Following the slight change in tone in American public opinion, following the destruction of the Associated Press newsroom in Gaza, the New York Times this week highlighted what it called “The New Arab Street: Online , global and growing “.
He spoke positively of “voices on social networks”, citing Instagram and Twitter. But it is not that simple.
Qatar’s Al Jazeera first drew attention two weeks ago, reporting that Instagram’s mentions of the Sheikh Jarrah neighborhood in Jerusalem, where Palestinians had lost their homes, resulted in the suspension of publications and profiles or less sharing.
The platform replied to the channel that it was a “technical problem” and its managing director, Adam Mosseri, tweeted after the “bug” was fixed.
But the US site BuzzFeed then added that the Facebook and Instagram mentions of the Al Aqsa mosque, the target of violence, were associated with “a terrorist organization” by the platform’s algorithm, leading to the deletion.
Again, the problem was credited with an “error” and would have been corrected.
Almost at the same time, the Canada-U.S. Vice reported that the profile of U.S.-Palestinian journalist Mariam Barghouti, who was covering protests against violence in Sheikh Jarrah and Al Aqsa via Twitter, had been deleted by the platform.
Again, according to a Twitter spokesperson heard on the site, it was “an error” and the cancellation “has been rescinded.”
The series of “bugs” caught the attention of media sites like Columbia Journalism Review and the NYT itself – this in a note online with Facebook’s apologies for what the newspaper called a “misunderstanding”: “We understand. the vital importance of Al Aqsa to Palestinians and the Muslim community around the world ”.
Al Jazeera has also followed the issue and this week heard Marwa Fatafta, a Berlin-based Palestinian writer from Access Now, say that it was not a new problem: “But I had never seen anything of this magnitude.
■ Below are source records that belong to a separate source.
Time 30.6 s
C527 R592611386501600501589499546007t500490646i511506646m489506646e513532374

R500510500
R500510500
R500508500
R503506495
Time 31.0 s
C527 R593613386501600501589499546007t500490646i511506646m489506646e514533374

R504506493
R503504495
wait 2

They are actively suppressing it ”.
From the NYT’s “new Arab street” to the accumulation of complaints, everyone is focusing on American social media platforms, but the novelty this time around is that the Chinese have also been involved.
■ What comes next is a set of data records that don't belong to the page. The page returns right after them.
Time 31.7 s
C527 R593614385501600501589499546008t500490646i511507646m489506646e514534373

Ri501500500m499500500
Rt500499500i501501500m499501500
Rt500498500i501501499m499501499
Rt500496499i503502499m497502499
Starting with Zoom, which is based in California and whose founder was naturalized American, but which is still treated by American politicians as a “Chinese entity” and a security risk. An article in Al Jazeera listed instances in which the platform allegedly blocked broadcasts in favor of Palestinians.
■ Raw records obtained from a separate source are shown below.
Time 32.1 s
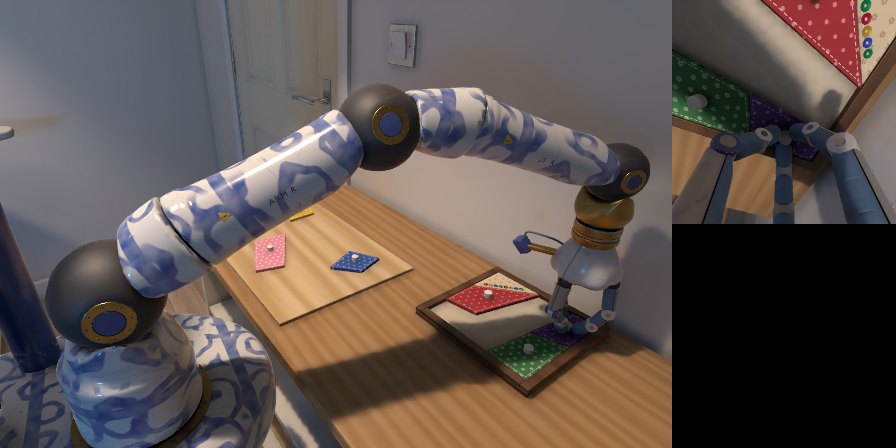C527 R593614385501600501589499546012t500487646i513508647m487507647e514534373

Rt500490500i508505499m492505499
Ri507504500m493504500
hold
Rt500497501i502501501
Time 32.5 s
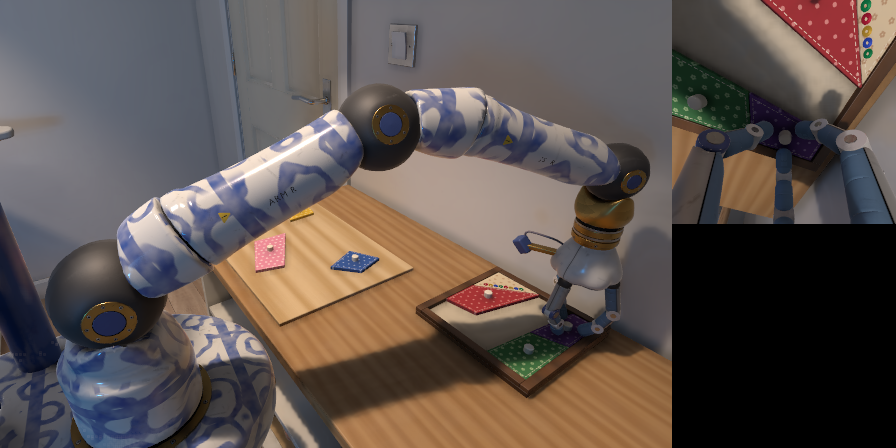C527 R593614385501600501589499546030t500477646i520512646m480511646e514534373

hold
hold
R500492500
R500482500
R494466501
More importantly, TikTok, now a larger network than Instagram and the target of increasing pressure for control, was called in for a conversation on the 13th with Israeli Defense Minister General Benny Gantz as the reported among others the Israeli National and American Politico.
Via Zoom, three TikTok executives participated. “Gantz urged them to remove content that incites violence or spreads disinformation and stressed the importance of responding quickly to calls from government cyber offices,” National reported.
Politico heard from the Chinese platform that “is already removing content in the region that violates its policies against violence, hate speech and hate behavior.” Here and there Palestinian tweets confirmed.